La Fiscalía Provincial de Las Palmas ha decidido llevar a los tribunales el nombramiento de Carmen Gloria Rodríguez como jefa del Departamento de Recursos Humanos de la Autoridad Portuaria de Las Palmas, un puesto que ocupa desde 2017. El Ministerio Público aprecia indicios de un posible delito de prevaricación administrativa y ha acordado presentar una denuncia ante la Sección de Instrucción del Tribunal de Instancia de Las Palmas de Gran Canaria para que abra diligencias previas.
El decreto de la Fiscalía, fechado el 16 de septiembre, sitúa en el centro de la investigación a Luis Ibarra, entonces presidente de la Autoridad Portuaria y responsable de la resolución que culminó con el nombramiento.

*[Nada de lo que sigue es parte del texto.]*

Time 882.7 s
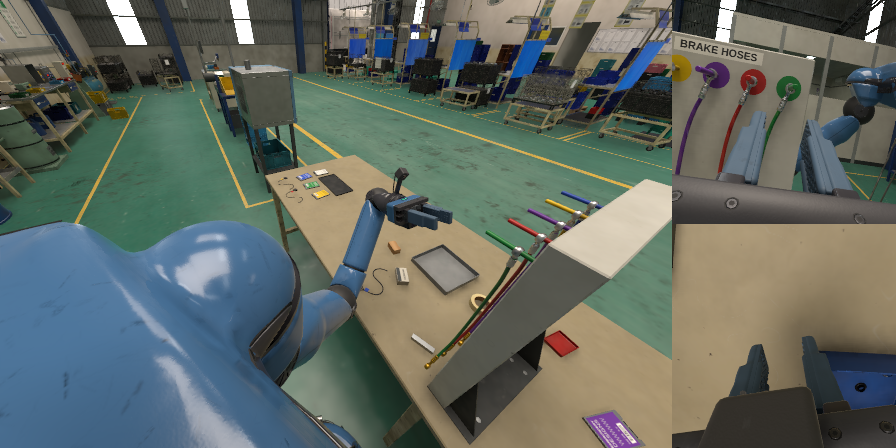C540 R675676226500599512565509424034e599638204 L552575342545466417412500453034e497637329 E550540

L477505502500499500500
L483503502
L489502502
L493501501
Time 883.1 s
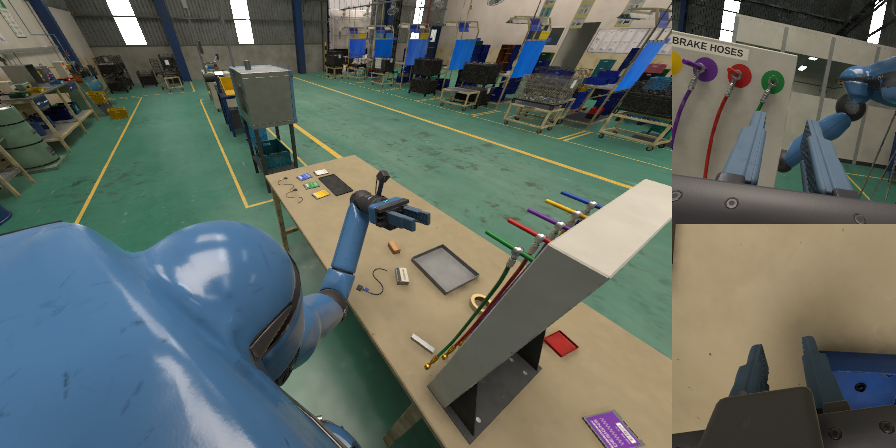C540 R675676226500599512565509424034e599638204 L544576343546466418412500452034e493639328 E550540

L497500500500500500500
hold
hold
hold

También aparecen como investigados Rodríguez Torres y Salvador Capella, cuya posible participación deberá esclarecerse ahora en sede judicial. La decisión de la Fiscalía no implica que exista una condena ni una declaración de culpabilidad, sino que considera que existen indicios suficientes para trasladar el asunto a un juzgado.

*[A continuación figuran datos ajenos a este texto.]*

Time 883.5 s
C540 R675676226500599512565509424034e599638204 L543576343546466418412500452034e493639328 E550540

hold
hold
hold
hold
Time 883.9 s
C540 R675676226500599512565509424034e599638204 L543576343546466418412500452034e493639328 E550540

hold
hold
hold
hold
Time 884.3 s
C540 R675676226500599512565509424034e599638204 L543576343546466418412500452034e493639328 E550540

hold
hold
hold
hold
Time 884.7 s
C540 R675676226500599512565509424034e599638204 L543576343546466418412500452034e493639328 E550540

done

La clave del caso está en cómo se cubrió una de las jefaturas más relevantes de la estructura de la Autoridad Portuaria. La Fiscalía sostiene que el nombramiento se realizó sin el procedimiento selectivo que correspondía y, por tanto, sin permitir que otras personas que reunieran los requisitos pudieran concurrir al puesto.
Una denuncia
Las diligencias de investigación tienen su origen en una denuncia presentada ante la Fiscalía por una persona cuya identidad no es necesario revelar. Según recoge el decreto, durante el proceso electoral para elegir al comité de empresa en 2023, el denunciante tuvo conocimiento de la situación laboral de Rodríguez Torres y comenzó a cuestionar la forma en la que había accedido seis años antes a la jefatura de Recursos Humanos.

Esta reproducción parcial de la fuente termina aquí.